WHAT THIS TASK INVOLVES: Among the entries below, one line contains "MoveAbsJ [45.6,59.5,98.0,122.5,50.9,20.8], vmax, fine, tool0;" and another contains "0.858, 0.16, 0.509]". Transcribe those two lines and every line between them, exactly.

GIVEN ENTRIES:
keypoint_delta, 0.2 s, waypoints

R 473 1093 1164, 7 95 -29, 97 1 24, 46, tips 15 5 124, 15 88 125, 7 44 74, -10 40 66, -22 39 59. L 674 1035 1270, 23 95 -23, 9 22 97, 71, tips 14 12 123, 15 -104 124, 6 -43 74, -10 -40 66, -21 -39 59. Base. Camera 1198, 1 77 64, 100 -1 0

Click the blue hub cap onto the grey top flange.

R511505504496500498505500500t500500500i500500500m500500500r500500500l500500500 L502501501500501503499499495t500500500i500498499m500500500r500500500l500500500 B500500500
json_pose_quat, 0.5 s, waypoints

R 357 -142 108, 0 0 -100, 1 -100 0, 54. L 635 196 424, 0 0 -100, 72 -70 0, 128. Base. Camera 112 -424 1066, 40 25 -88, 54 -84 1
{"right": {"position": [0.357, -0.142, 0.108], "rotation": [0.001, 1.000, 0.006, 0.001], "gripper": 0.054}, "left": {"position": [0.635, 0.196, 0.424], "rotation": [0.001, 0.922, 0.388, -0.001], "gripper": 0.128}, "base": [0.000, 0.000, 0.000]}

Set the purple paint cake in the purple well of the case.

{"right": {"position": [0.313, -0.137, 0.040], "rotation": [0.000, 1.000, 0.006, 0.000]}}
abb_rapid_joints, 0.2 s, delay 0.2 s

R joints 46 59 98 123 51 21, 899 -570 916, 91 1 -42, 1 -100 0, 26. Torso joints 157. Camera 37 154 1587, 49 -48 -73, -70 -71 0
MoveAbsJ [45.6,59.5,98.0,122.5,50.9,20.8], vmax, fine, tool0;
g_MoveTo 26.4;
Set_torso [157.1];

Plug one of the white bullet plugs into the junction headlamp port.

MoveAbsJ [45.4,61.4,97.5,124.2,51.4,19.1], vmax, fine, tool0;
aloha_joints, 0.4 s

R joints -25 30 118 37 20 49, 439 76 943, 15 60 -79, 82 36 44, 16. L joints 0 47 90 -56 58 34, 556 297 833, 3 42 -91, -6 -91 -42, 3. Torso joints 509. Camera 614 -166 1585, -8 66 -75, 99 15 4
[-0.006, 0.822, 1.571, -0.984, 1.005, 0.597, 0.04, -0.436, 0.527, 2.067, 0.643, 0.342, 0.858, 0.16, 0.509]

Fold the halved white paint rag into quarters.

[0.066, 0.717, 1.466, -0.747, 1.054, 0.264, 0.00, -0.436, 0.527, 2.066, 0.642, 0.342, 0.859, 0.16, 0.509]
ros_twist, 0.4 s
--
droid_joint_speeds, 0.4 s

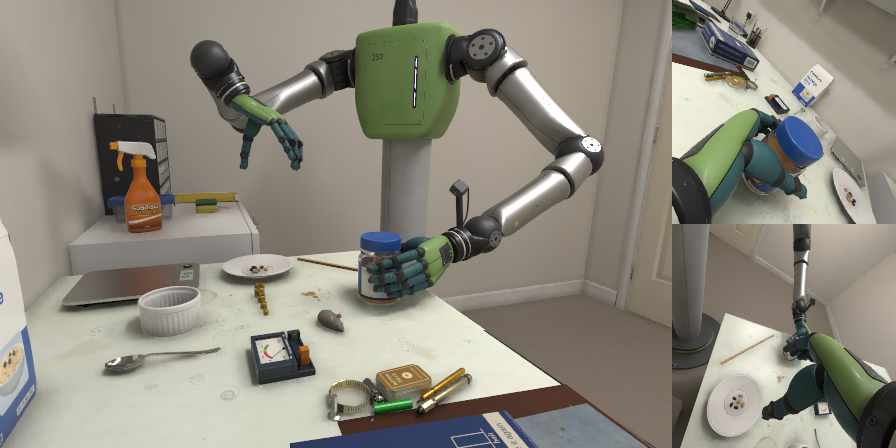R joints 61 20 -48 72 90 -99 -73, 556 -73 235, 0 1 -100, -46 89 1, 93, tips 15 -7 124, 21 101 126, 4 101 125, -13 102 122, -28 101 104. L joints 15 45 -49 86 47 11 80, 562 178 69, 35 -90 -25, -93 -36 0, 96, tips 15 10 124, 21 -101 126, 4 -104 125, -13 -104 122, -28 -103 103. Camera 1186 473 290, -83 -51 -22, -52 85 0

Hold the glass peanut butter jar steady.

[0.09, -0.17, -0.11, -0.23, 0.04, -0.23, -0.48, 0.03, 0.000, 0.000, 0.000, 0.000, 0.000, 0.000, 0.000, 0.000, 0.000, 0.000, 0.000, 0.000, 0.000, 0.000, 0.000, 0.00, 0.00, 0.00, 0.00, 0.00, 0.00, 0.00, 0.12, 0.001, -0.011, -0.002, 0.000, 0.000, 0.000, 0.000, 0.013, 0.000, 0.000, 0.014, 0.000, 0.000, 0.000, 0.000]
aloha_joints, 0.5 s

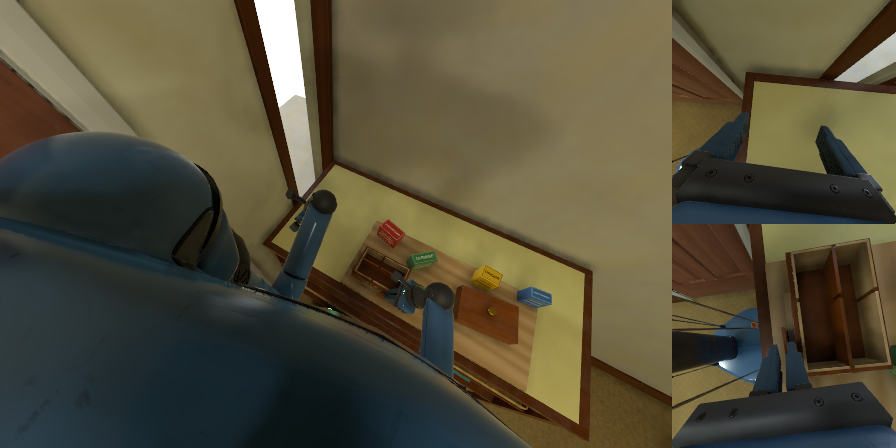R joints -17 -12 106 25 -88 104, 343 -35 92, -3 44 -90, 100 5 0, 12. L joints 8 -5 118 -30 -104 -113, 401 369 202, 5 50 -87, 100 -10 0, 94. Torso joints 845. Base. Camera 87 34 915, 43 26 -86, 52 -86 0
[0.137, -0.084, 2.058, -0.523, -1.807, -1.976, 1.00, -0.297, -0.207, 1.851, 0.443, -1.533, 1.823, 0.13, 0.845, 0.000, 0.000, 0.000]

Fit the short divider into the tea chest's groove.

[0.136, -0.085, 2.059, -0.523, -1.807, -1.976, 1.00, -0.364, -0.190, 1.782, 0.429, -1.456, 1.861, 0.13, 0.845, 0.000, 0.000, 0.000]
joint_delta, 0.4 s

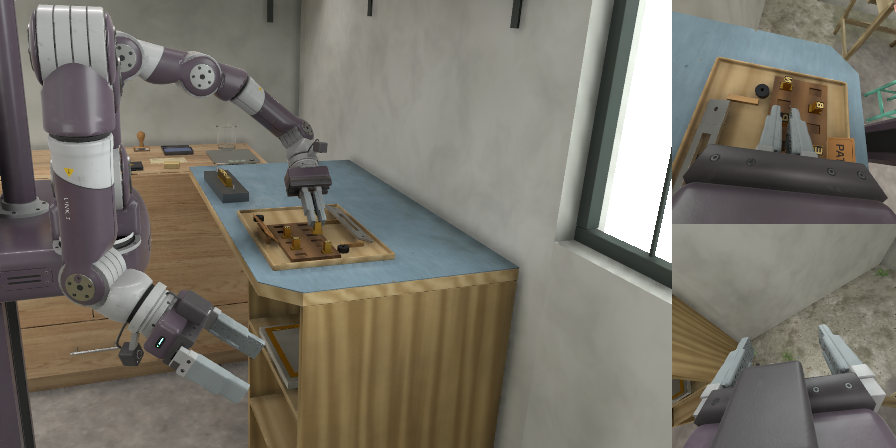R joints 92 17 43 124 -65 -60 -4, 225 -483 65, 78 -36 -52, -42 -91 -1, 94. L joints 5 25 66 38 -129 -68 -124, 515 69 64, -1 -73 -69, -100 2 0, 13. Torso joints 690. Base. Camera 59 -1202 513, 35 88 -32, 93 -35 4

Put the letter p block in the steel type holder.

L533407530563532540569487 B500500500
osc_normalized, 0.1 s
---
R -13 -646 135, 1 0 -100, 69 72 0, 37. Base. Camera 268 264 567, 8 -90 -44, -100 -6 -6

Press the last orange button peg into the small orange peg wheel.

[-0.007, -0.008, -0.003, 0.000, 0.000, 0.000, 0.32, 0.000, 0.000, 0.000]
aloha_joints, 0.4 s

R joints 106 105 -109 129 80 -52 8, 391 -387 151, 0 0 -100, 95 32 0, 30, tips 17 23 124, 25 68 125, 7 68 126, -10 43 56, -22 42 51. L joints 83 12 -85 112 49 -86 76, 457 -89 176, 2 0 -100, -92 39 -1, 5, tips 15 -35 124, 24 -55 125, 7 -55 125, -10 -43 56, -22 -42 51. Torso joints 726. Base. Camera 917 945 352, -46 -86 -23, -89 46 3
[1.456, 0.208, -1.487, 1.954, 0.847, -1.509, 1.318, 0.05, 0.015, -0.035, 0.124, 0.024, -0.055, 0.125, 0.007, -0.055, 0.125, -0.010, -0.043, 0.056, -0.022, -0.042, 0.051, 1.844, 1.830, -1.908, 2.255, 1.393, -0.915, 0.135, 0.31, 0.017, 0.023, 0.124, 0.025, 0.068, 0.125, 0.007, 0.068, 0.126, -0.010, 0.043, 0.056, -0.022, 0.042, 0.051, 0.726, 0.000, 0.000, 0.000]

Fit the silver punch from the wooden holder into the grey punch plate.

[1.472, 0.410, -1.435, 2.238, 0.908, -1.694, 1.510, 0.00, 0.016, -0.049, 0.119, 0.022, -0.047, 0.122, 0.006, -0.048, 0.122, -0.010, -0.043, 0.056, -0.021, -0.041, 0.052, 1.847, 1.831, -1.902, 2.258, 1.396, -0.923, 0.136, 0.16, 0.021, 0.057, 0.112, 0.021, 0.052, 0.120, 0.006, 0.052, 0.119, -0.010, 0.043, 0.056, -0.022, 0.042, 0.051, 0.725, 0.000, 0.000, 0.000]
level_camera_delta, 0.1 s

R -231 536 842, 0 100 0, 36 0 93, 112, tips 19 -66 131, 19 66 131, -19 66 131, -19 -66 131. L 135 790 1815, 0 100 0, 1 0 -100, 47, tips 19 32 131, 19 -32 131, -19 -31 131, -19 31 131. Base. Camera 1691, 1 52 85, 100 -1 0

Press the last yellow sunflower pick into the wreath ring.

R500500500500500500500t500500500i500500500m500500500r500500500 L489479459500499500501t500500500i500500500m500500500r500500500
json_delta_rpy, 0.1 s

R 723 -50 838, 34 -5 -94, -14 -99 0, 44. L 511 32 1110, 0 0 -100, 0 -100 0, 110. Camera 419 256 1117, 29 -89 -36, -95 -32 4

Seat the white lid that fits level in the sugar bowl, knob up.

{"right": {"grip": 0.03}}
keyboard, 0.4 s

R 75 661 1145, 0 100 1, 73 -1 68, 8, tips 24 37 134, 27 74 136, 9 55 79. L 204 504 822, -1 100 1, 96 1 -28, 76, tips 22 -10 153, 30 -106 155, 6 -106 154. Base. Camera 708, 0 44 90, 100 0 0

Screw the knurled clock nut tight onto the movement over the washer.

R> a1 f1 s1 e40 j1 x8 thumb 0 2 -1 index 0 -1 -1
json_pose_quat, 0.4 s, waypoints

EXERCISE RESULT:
MoveAbsJ [45.6,59.5,98.0,122.5,50.9,20.8], vmax, fine, tool0;
g_MoveTo 26.4;
Set_torso [157.1];

Plug one of the white bullet plugs into the junction headlamp port.

MoveAbsJ [45.4,61.4,97.5,124.2,51.4,19.1], vmax, fine, tool0;
aloha_joints, 0.4 s

R joints -25 30 118 37 20 49, 439 76 943, 15 60 -79, 82 36 44, 16. L joints 0 47 90 -56 58 34, 556 297 833, 3 42 -91, -6 -91 -42, 3. Torso joints 509. Camera 614 -166 1585, -8 66 -75, 99 15 4
[-0.006, 0.822, 1.571, -0.984, 1.005, 0.597, 0.04, -0.436, 0.527, 2.067, 0.643, 0.342, 0.858, 0.16, 0.509]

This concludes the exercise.